Autre pratique installée avec la crise et qui perdure, le « rappel pour continuité de service ». Il est aujourd’hui encore utilisé de façon parfois abusive. C’est ce que regrettent deux autres cadres, intégrés à des établissements relevant de la fonction publique et préférant conserver l’anonymat : « La possibilité de demander à un personnel en congé de revenir au travail pour cause d’arrêt maladie de l’un de ses collègues avait du sens en pleine crise sanitaire car les arrêts incessants et le nombre de personnes régulièrement isolées pour cause de Covid justifiaient cette mesure, prise pour éviter de tomber dans un sous-effectif dangereux. Mais cette obligation spécifique au service public n’a plus lieu d’être aujourd’hui. Or des agents sont rappelés pour des arrêts maladie classiques, non liés au Covid, ou au nom d’un léger sous-effectif. » Et ce, au risque de l’usure professionnelle et de la dégradation de l’accompagnement des publics.
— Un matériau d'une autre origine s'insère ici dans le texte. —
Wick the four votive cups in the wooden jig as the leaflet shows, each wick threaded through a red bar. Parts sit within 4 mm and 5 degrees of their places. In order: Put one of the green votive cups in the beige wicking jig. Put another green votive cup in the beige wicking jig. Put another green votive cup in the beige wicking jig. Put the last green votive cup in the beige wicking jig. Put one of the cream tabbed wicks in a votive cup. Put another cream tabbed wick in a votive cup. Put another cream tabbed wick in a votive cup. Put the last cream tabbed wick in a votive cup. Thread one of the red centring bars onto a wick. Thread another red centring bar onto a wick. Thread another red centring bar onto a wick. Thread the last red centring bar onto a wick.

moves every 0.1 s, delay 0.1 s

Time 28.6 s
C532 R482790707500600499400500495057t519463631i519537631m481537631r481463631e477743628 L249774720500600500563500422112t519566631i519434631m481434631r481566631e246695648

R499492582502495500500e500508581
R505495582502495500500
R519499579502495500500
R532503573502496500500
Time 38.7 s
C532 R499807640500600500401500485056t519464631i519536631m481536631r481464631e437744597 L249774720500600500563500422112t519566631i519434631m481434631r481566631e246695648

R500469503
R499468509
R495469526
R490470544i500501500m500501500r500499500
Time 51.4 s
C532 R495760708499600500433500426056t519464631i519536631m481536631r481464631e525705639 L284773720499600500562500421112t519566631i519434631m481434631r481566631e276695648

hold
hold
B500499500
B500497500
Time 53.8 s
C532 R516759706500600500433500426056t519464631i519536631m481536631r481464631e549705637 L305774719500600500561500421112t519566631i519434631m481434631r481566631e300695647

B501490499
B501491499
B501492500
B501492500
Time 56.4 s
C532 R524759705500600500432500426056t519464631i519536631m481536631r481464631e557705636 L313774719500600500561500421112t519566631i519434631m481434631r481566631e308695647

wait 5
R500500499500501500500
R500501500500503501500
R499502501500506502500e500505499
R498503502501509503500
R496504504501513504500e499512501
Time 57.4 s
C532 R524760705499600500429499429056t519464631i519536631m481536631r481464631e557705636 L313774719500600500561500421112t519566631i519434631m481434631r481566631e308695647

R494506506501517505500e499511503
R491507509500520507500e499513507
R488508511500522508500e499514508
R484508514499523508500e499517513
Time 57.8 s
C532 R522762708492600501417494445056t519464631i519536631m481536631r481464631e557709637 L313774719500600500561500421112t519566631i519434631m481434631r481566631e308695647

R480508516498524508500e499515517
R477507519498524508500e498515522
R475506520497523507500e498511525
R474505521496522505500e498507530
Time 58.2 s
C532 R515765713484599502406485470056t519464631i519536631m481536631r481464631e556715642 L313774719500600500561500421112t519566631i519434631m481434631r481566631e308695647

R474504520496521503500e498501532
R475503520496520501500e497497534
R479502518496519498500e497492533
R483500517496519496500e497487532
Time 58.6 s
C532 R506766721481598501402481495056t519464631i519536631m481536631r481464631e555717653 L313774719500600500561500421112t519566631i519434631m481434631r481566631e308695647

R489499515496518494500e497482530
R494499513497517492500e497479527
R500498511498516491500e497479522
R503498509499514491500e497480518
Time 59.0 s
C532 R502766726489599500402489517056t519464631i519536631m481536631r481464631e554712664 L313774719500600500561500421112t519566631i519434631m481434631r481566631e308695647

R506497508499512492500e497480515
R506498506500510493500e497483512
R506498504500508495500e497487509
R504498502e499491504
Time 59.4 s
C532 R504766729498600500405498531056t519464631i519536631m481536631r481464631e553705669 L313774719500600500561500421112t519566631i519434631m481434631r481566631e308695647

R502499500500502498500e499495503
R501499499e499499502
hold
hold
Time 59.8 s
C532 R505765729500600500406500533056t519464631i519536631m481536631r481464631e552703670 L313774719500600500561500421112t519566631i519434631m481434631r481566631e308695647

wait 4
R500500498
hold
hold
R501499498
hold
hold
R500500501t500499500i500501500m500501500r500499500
Et son collègue de renchérir : « Une autre pratique qui n’a plus lieu d’être, c’est la division des services pour le déjeuner, par exemple, au nom de la circulation des personnes accompagnées dans les couloirs. Les pauses du personnel en sont réduites, ne se font pas au même moment, ce qui diminue les échanges entre collègues, alors que les temps informels sont toujours riches d’information et de transmission. »

Parole aux équipes

A l’hôpital, c’est dans les rapports humains que la crise aura apporté son lot de changements. Selon Stella Choque, ancienne cadre à l’établissement public en santé mentale de Caen, aujourd’hui formatrice, « la grande leçon de cette crise est que les cadres se sont rendu compte qu’il était important de laisser un espace de parole aux équipes. La principale demande des infirmières, c’est une écoute bienveillante, car elles savent bien qu’il n’y a pas forcément de solution à leurs problèmes de services. De plus, dans les services d’urgence et de réanimation, les médecins ont davantage pris conscience de l’importance du rôle des infirmières et des aides-soignantes. J’entends beaucoup, lors de mes déplacements, que la cohésion d’équipe est aujourd’hui bien meilleure. Les cadres prennent en compte la nécessité de prendre soin du personnel, de développer un esprit d’appartenance et de garder les équipes soudées. »

Obligation vaccinale, continuité de service, il semble que pour préserver les apports positifs de la crise sanitaire, une remise aux normes s’impose désormais.